It Sticks With You

mgM.G. Proaps graduated from REL in 2013 and then landed in
Virginia Beach, Virginia. He is currently in the application
process for graduate school.

It’s pretty safe to say President Obama gets most things he does scrutinized and what he buys at Christmas time would be no exception. Indeed, among many an article analyzing whether it was Obama’s worst year ever or just worst year as president, what he bought at a bookstore seems like a rather modest topic to do some commentary. As happens when many people do their daily rounds of the news, one article caught my eye: “In Obama’s Book List, Glimpses of his Journey.” It happens that I instantly thought of Roland Barthes. I had the thought of how I should write a blogpost concerning the relationship of how this article is an example of what Barthes had written on what we should not do when discussing the “author.” What I wrote went from one page, to two, and then it hit me, “Lord have mercy,” I said to myself, “You are writing an academic paper! Not a blog post!”

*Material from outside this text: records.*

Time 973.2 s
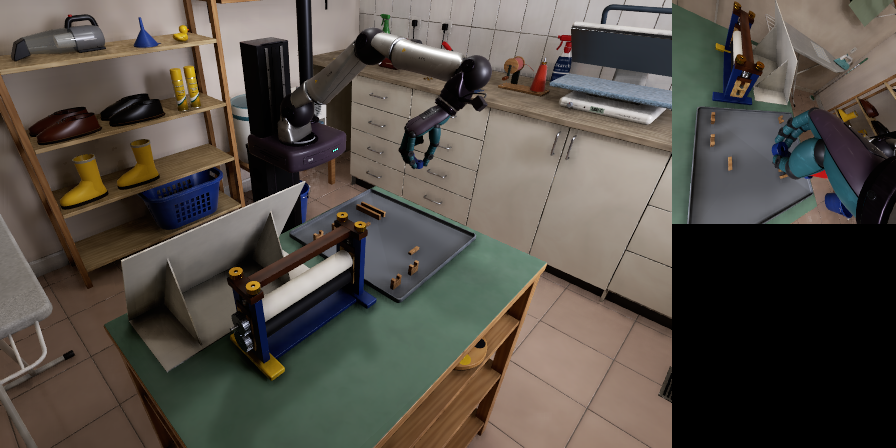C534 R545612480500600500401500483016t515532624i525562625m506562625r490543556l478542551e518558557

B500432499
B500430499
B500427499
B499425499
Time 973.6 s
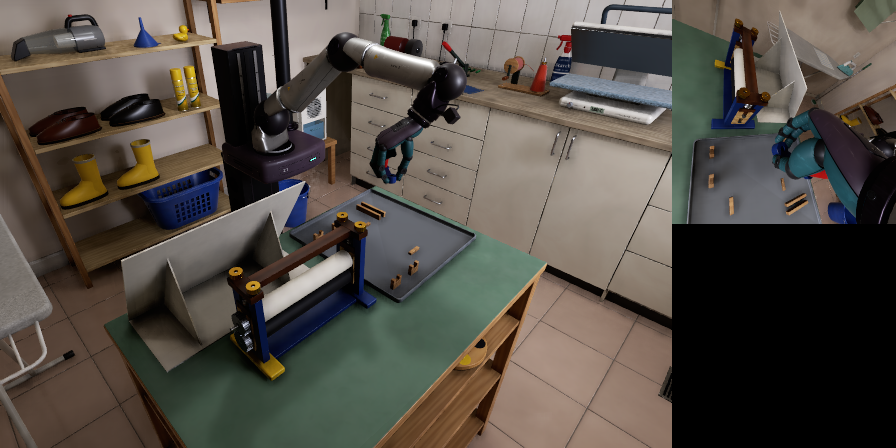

You see, having graduated last May from our beloved Religious Studies department, I seem unable to stop what I was doing there. I even had some time to frolic afree, you know, unfettered by the “academic” world and did a little stint of travel post-graduation (though no trip to India of course!). Among many places, I ended up staying with my father, who happens to own a couple of Subway stores in Huntsville, Alabama (my childhood home and a nice road trip from Tuscaloosa), and learned a bit of the tricks of the trade of what “owning a business” actually entails. You’d think that it’d be something different, distinct, anew from all that “academic” stuff I had been learning about social identity, classification, and so forth. But no, alas, I couldn’t help but be reminded of what I learned when looking at questions of who owns what, a particularly adorable distinction between “fees,” which aren’t “taxes,” and on and on.

So it seems that I find myself a bit like Walter from “The Big Lebowski” when The Dude tells him he isn’t Jewish, but Polish Catholic, what he was before he got divorced — “So what are you saying?,” Walter exclaims, “When you get divorced you turn in your library card? You get a new license? You stop being Jewish?” Having gone through what one could call a pretty nasty graduating bout with the university — writing that thesis, when I exclusively drank Monsters for weeks was certainly a beating…– one would think I wouldn’t want to read another book or write another essay ever again, or, heaven help me, have a conversation that involved the word “religion” (or the classification “terrorism,” my other scholarly focus). One would think that after that liberating piece of paper called a diploma came in the mail, I’d magically be free from any thought ever again!

But, no indeed — that ridiculous thing called “Religious Studies” is something that sticks with you — in something as simple as a news article on what Obama must have been thinking when he choose what books to read or a conversation reminding you of a particular author, a particular theory, particular professor, particular friend–Religious Studies is just one card I just can’t turn in–though really, one I wouldn’t really want to.